Traktat ini bertujuan untuk meningkatkan efektivitas, transparansi dan kualitas sistem paten terkait sumber daya genetik dan pengetahuan tradisional yang berhubungan dengan sumber daya genetik.
Usai penandatangan traktat tersebut, Menteri Hukum dan Hak Asasi Manusia Republik Indonesia menyatakan, “Penandatanganan traktat ini merupakan langkah strategis bagi Indonesia dalam melindungi sumber daya genetik dan pengetahuan tradisional.”
Pemerintah Indonesia juga sedang mendaftarkan BRIN, khususnya Indonesian Culture Collection sebagai salah satu International Depositary Authority berdasarkan Budapest Treaty on the International Recognition of the Deposit of Microorganism for the Purposes of Patent Procedure.
Menyikapi rencana pemindahan benda arkeologi Papua oleh BRIN, pelaku dan pemerhati budaya Papua menyatakan sikap dan pendapat sebagai berikut:
- Menolak dengan tegas rencana dan upaya pemindahan benda arkeologi Papua yang sementara ini menjadi koleksi Kantor BRIN Kawasan Kerja Bersama (CWS) Jayapura.
- Meminta presiden Joko Widodo agar memerintahkan kepala BRIN segera menghentikan upaya pemindahan benda arkeologi Papua dengan tujuan apapun, karena tidak menghargai sejarah dan identitas orang Papua.
- Mendesak kantor BRIN Kawasan Kerja Bersama (CWS) Jayapura agar segera mempublikasikan koleksi benda arkeologi Papua untuk diketahui oleh orang Papua.
- Mendorong pemerintah lokal di Tanah Papua, baik dari tingkat provinsi maupun kabupaten/kota agar menyiapkan rumah koleksi benda arkeologi, sehingga dapat dirawat demi kepentingan pelestarian dan pengembangan ilmu pengetahuan.

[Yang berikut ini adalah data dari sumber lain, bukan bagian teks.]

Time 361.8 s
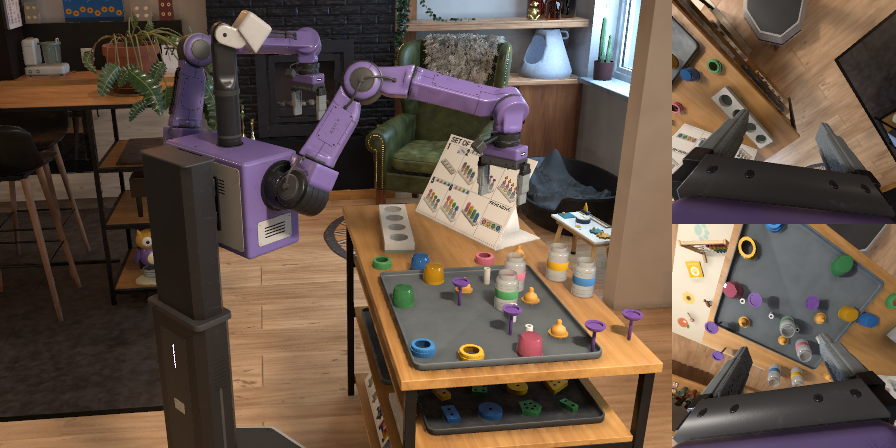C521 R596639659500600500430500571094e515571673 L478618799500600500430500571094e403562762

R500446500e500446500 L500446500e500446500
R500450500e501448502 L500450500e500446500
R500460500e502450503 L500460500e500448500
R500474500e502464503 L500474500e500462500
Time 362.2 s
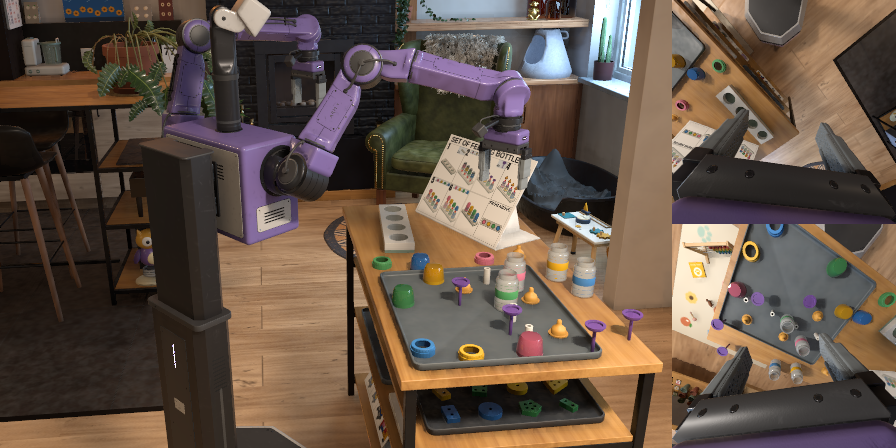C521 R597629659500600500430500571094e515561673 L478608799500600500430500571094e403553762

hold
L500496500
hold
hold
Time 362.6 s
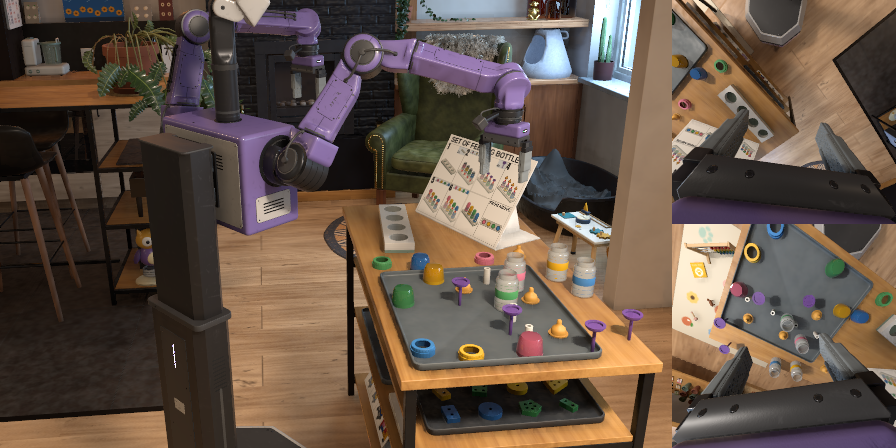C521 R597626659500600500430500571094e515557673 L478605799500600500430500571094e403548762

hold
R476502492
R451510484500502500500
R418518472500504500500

- Apabila terjadi alih fungsi penggunaan gedung kantor BRIN Kawasan Kerja Bersama (CWS) Jayapura untuk kepentingan lainnya, maka Museum Loka Budaya Uncen bersedia untuk menampung koleksi benda arkeologi, koleksi buku, dan peralatan ekskavasi arkeologi yang dihibahkan oleh pihak ketiga kepada Balai Arkeologi Papua di masa lalu.

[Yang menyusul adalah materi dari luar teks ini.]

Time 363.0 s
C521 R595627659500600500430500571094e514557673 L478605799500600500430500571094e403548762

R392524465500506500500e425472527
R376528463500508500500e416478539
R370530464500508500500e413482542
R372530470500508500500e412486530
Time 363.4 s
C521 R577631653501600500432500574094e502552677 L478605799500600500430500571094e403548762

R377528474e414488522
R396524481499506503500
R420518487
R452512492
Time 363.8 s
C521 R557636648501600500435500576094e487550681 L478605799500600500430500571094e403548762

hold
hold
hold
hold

Para pihak yang menyatakan menolak adalah Museum Loka Budaya Uncen, Program Studi Sejarah Uncen, Jurusan Antropologi Uncen, Fakultas Ilmu Sosial dan Ilmu Politik Uncen, Dewan Adat Papua, Dewan Adat Papua Wilayah III Doberai, Dewan Adat Papua Wilayah La Pagi, Dewan Adat Kainkain Karkara Byak, Dewan Adat Daerah Hubula, Dewan Adat Mbaham Matta, Perkumpulan Mambesakologi Tanah Papua, Perkumpulan Byakologi Sup Papua, Perkumpulan Budaya Teges Papua, Perhimpunan Yoikatra, Bengkel Pembelajaran Antar Rakyat (BELANTARA) Sorong, Lembaga Bantuan Hukum (LBH) Papua, Perkumpulan Advokat Hak Asasi Manusia (PAHAM) Papua, Lembaga Penelitian Pengkajian dan Pengembangan Bantuan Hukum (LP3BH) Manokwari, Komisi untuk Orang Hilang dan Korban Tindak Kekerasan (KontraS) Tanah Papua, Yayasan Pusaka Bentala Rakyat, Papuan Voices Nasional Papua, Komunitas Sastra Papua (KOSAPA), Lembaga Indonesia Social Community, dan Komunitas Cinta Sejarah.